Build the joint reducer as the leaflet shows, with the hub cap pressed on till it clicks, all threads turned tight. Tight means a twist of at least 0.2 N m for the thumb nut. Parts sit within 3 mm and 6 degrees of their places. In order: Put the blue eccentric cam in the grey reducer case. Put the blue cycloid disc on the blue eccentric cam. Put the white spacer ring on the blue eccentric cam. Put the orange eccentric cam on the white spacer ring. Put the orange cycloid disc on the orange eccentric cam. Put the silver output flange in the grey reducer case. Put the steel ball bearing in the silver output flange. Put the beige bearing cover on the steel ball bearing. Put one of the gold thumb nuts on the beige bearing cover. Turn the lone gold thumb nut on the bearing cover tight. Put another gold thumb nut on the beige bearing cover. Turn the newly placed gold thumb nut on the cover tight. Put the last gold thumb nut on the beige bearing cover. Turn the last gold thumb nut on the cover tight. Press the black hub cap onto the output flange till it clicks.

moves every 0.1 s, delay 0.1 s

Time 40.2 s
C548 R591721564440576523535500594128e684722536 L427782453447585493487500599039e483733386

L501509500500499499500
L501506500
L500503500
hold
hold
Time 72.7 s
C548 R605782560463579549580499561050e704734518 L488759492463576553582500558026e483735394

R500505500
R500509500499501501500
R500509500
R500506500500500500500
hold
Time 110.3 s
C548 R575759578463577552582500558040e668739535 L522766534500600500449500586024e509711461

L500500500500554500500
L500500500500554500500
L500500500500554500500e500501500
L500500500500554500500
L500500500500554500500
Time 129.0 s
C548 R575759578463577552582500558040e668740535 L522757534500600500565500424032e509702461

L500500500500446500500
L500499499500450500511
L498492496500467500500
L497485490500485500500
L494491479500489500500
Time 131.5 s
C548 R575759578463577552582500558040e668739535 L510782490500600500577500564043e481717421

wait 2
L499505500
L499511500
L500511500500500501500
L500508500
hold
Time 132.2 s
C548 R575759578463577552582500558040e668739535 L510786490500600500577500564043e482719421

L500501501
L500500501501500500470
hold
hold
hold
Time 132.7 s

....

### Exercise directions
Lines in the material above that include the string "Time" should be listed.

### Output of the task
Time 40.2 s
Time 72.7 s
Time 110.3 s
Time 129.0 s
Time 131.5 s
Time 132.2 s
Time 132.7 s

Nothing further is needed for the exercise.